En 1950, Pierre Boulanger se tue dans un accident de la route sur une Traction prototype a lors qu'il faisait route vers Clermont-Ferrand. Il est alors remplacé par Robert Puiseux. Celui-ci est beaucoup plus ouvert aux idées de Lefèbvre. Il fait comprendre que la VGD de Boulanger est trop timorée. Puiseux acquiesce et lui laisse la bride au cou. Lefèbvre en profite. Un nouveau prototype roule. Il s’agit d’une Traction 11 TA, équipée d’amortisseurs hydrauliques. Comme nous le voyons, Magès continue son travail. Il en a d’ailleurs de plus en plus, Lefebvre demandant toujours plus à l’hydraulique : freinage, embrayage, direction... Tout y passe. De son côté, Bertoni réalise des esquisses tandis que les motoristes réalisent des prototypes de 6 cylindres à plat à refroidissement à air ou à eau(durant 1952 et 1953). Malheureusement, le rendement de ces moteurs est faible. De plus une chaîne de montage pour un nouveau moteur demande de nombreux investissements, investissements qui ne seraient pas rentables au vue de la diffusion de la voiture. Cette solution sera abandonnée et Becchia devra donc rénover le 4 cylindres de la Traction. Il n’abandonnera cependant jamais ses travaux. Il sortira ainsi par exemple un prototype 4 cylindres de 1985 cm3, double arbre à cames en tête, 16 soupapes, 130 ch, le tout en 1965.

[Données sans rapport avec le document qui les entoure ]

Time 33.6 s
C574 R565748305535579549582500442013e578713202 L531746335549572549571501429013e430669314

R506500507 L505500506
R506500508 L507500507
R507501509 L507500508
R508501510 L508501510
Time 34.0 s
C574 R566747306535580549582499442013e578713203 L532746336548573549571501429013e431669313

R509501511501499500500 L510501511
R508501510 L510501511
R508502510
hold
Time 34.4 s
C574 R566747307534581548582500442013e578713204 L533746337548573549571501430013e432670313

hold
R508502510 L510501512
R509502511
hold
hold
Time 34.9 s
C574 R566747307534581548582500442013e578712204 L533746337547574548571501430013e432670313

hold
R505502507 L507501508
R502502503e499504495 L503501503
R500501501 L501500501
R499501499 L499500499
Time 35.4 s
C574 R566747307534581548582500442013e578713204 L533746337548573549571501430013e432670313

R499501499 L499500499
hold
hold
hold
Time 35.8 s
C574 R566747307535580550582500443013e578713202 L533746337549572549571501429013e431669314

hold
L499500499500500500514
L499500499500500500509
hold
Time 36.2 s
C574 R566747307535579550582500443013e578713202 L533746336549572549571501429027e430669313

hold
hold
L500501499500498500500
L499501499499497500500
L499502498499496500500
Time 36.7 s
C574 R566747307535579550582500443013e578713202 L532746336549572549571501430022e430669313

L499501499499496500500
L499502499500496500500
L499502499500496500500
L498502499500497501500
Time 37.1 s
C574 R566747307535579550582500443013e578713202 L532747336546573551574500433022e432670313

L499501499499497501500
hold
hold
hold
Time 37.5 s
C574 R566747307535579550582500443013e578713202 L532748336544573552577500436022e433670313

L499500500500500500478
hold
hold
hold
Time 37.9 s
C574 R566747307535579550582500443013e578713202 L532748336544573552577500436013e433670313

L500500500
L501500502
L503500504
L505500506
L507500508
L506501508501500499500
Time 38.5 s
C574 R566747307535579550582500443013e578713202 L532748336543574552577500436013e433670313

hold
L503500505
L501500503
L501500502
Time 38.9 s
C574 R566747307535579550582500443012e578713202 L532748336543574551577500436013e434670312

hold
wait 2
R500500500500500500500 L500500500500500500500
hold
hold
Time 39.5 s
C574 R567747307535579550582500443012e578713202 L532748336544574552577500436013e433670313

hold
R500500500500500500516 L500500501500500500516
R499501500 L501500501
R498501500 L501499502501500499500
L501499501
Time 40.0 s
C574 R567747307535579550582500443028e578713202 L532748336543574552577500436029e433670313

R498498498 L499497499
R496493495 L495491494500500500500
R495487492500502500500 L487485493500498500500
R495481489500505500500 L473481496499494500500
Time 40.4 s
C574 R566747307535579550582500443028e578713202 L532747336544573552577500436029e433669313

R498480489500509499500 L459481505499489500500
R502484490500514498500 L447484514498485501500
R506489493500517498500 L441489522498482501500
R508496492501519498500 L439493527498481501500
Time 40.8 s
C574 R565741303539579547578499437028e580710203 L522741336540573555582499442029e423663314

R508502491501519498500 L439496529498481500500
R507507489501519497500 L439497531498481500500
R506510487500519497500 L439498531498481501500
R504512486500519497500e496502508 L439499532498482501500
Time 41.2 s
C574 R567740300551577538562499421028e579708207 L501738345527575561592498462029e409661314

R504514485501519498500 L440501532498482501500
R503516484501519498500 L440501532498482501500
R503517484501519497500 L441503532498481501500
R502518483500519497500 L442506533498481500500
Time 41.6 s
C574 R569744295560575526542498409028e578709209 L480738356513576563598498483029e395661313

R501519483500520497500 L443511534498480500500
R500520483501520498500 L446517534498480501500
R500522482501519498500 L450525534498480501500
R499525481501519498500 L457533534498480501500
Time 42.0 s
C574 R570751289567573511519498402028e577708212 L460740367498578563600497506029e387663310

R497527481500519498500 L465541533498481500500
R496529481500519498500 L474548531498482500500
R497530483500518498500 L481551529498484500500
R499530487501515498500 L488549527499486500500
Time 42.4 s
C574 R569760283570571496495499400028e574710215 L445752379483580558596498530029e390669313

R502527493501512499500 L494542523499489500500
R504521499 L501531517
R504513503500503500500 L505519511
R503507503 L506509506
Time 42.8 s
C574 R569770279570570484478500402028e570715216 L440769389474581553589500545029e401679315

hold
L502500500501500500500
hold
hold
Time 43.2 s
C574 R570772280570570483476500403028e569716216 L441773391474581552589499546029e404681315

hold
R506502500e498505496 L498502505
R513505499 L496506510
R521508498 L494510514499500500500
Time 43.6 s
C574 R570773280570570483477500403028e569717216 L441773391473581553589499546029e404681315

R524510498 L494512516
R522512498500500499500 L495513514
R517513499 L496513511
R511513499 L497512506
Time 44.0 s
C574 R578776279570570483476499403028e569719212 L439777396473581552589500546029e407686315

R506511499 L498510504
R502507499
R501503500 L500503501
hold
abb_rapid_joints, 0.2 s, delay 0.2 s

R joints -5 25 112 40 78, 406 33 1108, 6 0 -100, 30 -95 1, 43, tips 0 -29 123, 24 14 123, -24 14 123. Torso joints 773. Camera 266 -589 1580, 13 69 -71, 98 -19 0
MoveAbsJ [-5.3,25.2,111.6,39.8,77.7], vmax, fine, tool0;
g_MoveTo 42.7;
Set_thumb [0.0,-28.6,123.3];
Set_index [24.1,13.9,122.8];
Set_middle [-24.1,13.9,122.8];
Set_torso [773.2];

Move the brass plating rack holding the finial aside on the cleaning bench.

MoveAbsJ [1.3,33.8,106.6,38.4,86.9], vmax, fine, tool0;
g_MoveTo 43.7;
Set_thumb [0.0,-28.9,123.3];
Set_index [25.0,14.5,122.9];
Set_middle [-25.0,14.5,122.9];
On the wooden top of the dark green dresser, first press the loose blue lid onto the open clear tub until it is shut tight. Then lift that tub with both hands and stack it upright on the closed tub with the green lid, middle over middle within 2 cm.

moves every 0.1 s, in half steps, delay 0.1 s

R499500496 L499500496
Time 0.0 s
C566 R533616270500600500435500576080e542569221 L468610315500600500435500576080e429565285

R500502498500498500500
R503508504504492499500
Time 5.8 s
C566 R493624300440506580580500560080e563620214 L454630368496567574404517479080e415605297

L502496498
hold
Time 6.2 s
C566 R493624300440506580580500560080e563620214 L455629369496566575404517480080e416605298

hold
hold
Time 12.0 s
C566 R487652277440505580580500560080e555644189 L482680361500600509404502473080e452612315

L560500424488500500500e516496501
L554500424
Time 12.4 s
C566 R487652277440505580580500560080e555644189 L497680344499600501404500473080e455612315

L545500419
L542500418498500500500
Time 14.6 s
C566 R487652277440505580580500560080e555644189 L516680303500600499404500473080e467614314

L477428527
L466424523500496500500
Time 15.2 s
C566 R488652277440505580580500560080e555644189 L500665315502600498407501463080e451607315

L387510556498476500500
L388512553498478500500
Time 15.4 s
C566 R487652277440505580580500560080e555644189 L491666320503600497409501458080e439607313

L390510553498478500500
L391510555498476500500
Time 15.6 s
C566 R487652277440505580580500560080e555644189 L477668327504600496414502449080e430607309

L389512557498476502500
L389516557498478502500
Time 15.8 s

En 1952, l’Auto-Journal tient un scoop : un dessin de la future Citroën, avec ses spécificités techniques. Citroën fera tout pour étouffer l’affaire en attaquant l’AutoJournal. La marque voulait à tout prix maintenir le projet secret. Le public devient curieux, mais doutent tant les affirmations de l’Auto-Journal paraissent futuristes. En 1954, la suspension hydraulique est essayée grandeur nature : Citroën commercialise la Traction 15H, mais l’hydraulique agit seulement sur l’essieu arrière.
Au mois d’octobre 1955, une bombe éclate au 42e salon de Paris.
Une voiture trône sur le stand Citroën : la DS 19. Une soucoupe volante, des couleurs vives, un mot magique : oléopneumatique qui semble tout faire à la place du conducteur : suspension, freinage direction, boîte de vitesse (sans pédale d'embrayage), tout n’est que douceur. Seul le moteur est classique : un quatre cylindre de 1911 cm3 pour 64 ch. Mais la technique n'explique pas tout, il y a aussi le reste. La silhouette de la DS 19 ne res- semble à aucune autre, et aucune autre ne lui ressemblera jamais. Non seulement la carrosserie est originale, mais elle apporte du nouveau dans le domaine de l'aérodynamique (suppression de la calandre, carénage total sous la voiture), de l'habitabilité (plus de places pour les jambes des passagers arrières que dans n'importe quelle voiture moderne), du confort (en plus de le suspension: sièges exceptionnels), de l'équipement (volant à une seule branche, tableau de bord futuriste, etc...). Même les détails secondaires sont étonnants :fixation de roues par un simple écrou central, roue de secours placée à l'extrême avant de la voiture devant le radiateur, allumage sans distributeur genre 2 CV, voie beaucoup plus étroite à l'arrière qu'à l'avant, pneus avant et arrière de dimensions différentes, etc.. Le public se rue sur le stand. Résultat : 750 commandes au bout d’une heure, 12 000 à la fin de la journée. La Traction, bien que produite jusqu’en 1956, ne s’en relèvera pas. La concurrence est perplexe, voire jalouse et rie jaune. Elle vient de se prendre méchamment vingt ans dans la vue. Sa carrière commencée en 1955 s’achèvera en 1975. La CX lui succédera mais ne la remplacera pas. 1 330 755 exemplaires sont sortis des chaînes de production.